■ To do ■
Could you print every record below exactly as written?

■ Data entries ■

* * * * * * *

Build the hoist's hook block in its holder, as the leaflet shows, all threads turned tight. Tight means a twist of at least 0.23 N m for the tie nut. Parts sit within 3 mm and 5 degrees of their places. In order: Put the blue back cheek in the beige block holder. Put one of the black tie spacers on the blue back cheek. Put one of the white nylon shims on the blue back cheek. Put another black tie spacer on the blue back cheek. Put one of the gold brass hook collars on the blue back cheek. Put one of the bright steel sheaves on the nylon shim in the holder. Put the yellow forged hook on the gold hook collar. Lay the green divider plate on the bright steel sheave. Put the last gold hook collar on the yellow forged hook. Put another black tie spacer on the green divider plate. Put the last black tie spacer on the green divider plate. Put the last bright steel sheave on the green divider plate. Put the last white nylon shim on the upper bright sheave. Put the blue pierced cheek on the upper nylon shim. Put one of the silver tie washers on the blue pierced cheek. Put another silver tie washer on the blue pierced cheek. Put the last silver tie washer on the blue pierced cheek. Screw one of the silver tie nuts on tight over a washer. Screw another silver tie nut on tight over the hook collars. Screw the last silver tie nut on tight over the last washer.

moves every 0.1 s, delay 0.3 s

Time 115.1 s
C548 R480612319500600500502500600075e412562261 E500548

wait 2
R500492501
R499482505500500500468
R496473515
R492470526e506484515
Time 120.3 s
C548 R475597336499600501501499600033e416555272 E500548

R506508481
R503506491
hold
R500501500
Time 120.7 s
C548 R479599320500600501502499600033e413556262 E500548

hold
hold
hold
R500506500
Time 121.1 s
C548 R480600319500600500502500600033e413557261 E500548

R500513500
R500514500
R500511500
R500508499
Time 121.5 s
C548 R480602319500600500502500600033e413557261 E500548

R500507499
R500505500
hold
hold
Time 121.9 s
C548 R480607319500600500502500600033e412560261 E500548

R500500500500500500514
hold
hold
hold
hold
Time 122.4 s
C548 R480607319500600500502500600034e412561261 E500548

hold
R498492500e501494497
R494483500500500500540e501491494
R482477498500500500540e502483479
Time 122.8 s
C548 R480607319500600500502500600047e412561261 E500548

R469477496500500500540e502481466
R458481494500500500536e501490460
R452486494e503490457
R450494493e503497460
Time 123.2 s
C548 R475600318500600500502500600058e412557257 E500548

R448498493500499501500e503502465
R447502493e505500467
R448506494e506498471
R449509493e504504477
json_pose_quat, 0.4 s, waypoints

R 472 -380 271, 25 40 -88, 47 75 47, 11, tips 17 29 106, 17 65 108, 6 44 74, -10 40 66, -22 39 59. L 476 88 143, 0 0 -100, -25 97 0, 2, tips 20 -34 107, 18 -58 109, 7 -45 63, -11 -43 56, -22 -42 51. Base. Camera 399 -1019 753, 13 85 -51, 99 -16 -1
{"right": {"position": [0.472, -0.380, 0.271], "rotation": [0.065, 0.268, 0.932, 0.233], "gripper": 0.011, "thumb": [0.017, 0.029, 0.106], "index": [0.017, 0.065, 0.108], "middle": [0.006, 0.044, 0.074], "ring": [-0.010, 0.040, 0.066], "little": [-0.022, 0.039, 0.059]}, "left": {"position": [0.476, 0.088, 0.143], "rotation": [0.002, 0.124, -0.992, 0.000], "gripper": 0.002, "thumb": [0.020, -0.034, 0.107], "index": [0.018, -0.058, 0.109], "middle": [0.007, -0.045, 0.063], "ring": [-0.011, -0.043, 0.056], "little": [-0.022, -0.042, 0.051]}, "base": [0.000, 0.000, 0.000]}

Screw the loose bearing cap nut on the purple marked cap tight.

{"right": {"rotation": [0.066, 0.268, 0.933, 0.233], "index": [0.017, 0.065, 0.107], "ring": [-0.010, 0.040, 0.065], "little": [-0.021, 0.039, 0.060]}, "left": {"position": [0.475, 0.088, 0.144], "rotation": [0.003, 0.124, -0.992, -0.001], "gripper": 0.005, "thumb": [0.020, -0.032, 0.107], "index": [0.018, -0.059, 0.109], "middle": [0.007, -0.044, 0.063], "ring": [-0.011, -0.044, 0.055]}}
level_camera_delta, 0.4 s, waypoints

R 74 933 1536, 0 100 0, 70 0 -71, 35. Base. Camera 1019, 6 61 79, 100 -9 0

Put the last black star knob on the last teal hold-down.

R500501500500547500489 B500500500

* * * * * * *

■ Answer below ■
Build the hoist's hook block in its holder, as the leaflet shows, all threads turned tight. Tight means a twist of at least 0.23 N m for the tie nut. Parts sit within 3 mm and 5 degrees of their places. In order: Put the blue back cheek in the beige block holder. Put one of the black tie spacers on the blue back cheek. Put one of the white nylon shims on the blue back cheek. Put another black tie spacer on the blue back cheek. Put one of the gold brass hook collars on the blue back cheek. Put one of the bright steel sheaves on the nylon shim in the holder. Put the yellow forged hook on the gold hook collar. Lay the green divider plate on the bright steel sheave. Put the last gold hook collar on the yellow forged hook. Put another black tie spacer on the green divider plate. Put the last black tie spacer on the green divider plate. Put the last bright steel sheave on the green divider plate. Put the last white nylon shim on the upper bright sheave. Put the blue pierced cheek on the upper nylon shim. Put one of the silver tie washers on the blue pierced cheek. Put another silver tie washer on the blue pierced cheek. Put the last silver tie washer on the blue pierced cheek. Screw one of the silver tie nuts on tight over a washer. Screw another silver tie nut on tight over the hook collars. Screw the last silver tie nut on tight over the last washer.

moves every 0.1 s, delay 0.3 s

Time 115.1 s
C548 R480612319500600500502500600075e412562261 E500548

wait 2
R500492501
R499482505500500500468
R496473515
R492470526e506484515
Time 120.3 s
C548 R475597336499600501501499600033e416555272 E500548

R506508481
R503506491
hold
R500501500
Time 120.7 s
C548 R479599320500600501502499600033e413556262 E500548

hold
hold
hold
R500506500
Time 121.1 s
C548 R480600319500600500502500600033e413557261 E500548

R500513500
R500514500
R500511500
R500508499
Time 121.5 s
C548 R480602319500600500502500600033e413557261 E500548

R500507499
R500505500
hold
hold
Time 121.9 s
C548 R480607319500600500502500600033e412560261 E500548

R500500500500500500514
hold
hold
hold
hold
Time 122.4 s
C548 R480607319500600500502500600034e412561261 E500548

hold
R498492500e501494497
R494483500500500500540e501491494
R482477498500500500540e502483479
Time 122.8 s
C548 R480607319500600500502500600047e412561261 E500548

R469477496500500500540e502481466
R458481494500500500536e501490460
R452486494e503490457
R450494493e503497460
Time 123.2 s
C548 R475600318500600500502500600058e412557257 E500548

R448498493500499501500e503502465
R447502493e505500467
R448506494e506498471
R449509493e504504477
json_pose_quat, 0.4 s, waypoints

R 472 -380 271, 25 40 -88, 47 75 47, 11, tips 17 29 106, 17 65 108, 6 44 74, -10 40 66, -22 39 59. L 476 88 143, 0 0 -100, -25 97 0, 2, tips 20 -34 107, 18 -58 109, 7 -45 63, -11 -43 56, -22 -42 51. Base. Camera 399 -1019 753, 13 85 -51, 99 -16 -1
{"right": {"position": [0.472, -0.380, 0.271], "rotation": [0.065, 0.268, 0.932, 0.233], "gripper": 0.011, "thumb": [0.017, 0.029, 0.106], "index": [0.017, 0.065, 0.108], "middle": [0.006, 0.044, 0.074], "ring": [-0.010, 0.040, 0.066], "little": [-0.022, 0.039, 0.059]}, "left": {"position": [0.476, 0.088, 0.143], "rotation": [0.002, 0.124, -0.992, 0.000], "gripper": 0.002, "thumb": [0.020, -0.034, 0.107], "index": [0.018, -0.058, 0.109], "middle": [0.007, -0.045, 0.063], "ring": [-0.011, -0.043, 0.056], "little": [-0.022, -0.042, 0.051]}, "base": [0.000, 0.000, 0.000]}

Screw the loose bearing cap nut on the purple marked cap tight.

{"right": {"rotation": [0.066, 0.268, 0.933, 0.233], "index": [0.017, 0.065, 0.107], "ring": [-0.010, 0.040, 0.065], "little": [-0.021, 0.039, 0.060]}, "left": {"position": [0.475, 0.088, 0.144], "rotation": [0.003, 0.124, -0.992, -0.001], "gripper": 0.005, "thumb": [0.020, -0.032, 0.107], "index": [0.018, -0.059, 0.109], "middle": [0.007, -0.044, 0.063], "ring": [-0.011, -0.044, 0.055]}}
level_camera_delta, 0.4 s, waypoints

R 74 933 1536, 0 100 0, 70 0 -71, 35. Base. Camera 1019, 6 61 79, 100 -9 0

Put the last black star knob on the last teal hold-down.

R500501500500547500489 B500500500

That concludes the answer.